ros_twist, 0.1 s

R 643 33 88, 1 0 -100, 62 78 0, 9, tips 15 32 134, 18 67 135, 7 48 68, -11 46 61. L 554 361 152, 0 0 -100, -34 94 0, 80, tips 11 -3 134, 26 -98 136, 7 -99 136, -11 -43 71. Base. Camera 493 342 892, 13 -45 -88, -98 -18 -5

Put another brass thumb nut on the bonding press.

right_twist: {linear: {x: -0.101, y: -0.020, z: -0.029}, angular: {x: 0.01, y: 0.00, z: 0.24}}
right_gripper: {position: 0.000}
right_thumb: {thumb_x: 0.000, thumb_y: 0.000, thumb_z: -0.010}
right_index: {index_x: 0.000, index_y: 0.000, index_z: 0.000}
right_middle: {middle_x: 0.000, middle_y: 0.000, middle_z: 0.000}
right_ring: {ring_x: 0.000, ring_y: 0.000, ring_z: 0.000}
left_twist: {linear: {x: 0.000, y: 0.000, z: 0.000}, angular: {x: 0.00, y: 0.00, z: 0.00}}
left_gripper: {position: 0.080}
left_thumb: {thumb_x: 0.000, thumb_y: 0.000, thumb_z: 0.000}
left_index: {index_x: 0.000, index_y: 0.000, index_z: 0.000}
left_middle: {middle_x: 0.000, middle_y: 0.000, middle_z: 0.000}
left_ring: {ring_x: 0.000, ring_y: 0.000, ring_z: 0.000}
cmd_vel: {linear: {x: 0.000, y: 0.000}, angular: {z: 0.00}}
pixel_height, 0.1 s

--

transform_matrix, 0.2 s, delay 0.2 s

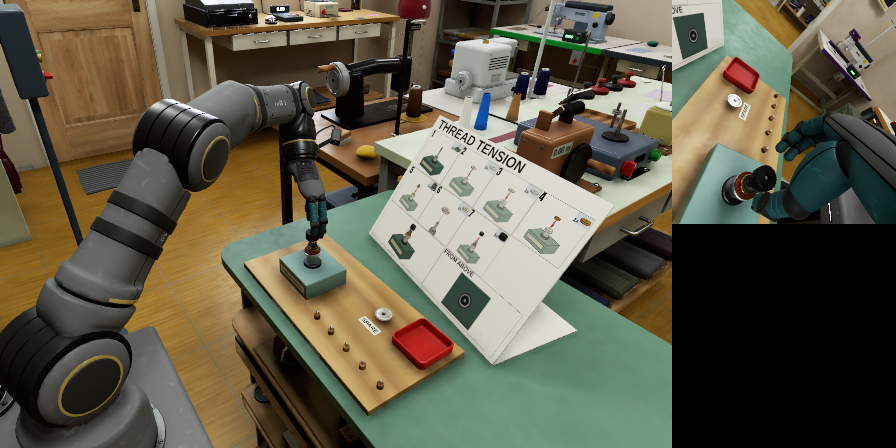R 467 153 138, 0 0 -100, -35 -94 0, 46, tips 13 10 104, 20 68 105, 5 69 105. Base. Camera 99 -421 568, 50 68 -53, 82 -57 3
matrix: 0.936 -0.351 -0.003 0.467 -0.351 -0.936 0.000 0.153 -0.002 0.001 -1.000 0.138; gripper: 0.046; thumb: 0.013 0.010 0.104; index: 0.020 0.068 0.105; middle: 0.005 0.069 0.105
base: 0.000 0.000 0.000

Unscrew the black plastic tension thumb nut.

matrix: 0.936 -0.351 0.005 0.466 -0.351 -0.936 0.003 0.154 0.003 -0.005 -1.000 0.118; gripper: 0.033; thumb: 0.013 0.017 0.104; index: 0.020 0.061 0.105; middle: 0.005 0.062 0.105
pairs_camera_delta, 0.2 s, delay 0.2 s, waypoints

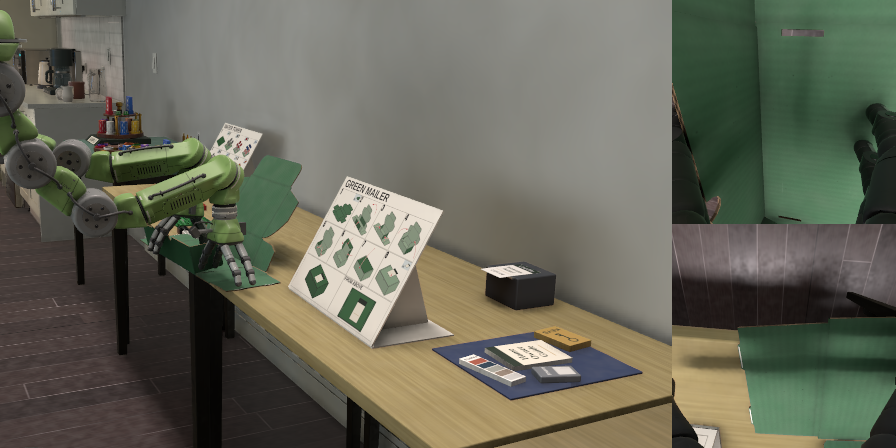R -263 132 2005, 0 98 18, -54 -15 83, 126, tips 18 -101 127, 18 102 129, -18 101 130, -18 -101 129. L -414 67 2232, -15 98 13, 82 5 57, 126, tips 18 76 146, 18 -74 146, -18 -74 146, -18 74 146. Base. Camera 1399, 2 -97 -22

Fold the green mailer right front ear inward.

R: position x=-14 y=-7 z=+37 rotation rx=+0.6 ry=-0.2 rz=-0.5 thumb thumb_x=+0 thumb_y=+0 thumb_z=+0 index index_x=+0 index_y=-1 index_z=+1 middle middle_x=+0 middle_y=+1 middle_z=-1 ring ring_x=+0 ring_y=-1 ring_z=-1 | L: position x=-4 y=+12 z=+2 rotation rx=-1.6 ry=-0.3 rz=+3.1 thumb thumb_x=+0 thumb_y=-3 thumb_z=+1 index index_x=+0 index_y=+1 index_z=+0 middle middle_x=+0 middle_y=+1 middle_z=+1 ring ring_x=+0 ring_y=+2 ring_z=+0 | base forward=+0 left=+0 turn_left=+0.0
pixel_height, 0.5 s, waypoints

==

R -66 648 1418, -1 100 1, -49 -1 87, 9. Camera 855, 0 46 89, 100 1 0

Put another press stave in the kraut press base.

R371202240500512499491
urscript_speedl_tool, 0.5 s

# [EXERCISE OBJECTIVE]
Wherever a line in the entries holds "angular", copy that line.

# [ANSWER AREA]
right_twist: {linear: {x: -0.101, y: -0.020, z: -0.029}, angular: {x: 0.01, y: 0.00, z: 0.24}}
left_twist: {linear: {x: 0.000, y: 0.000, z: 0.000}, angular: {x: 0.00, y: 0.00, z: 0.00}}
cmd_vel: {linear: {x: 0.000, y: 0.000}, angular: {z: 0.00}}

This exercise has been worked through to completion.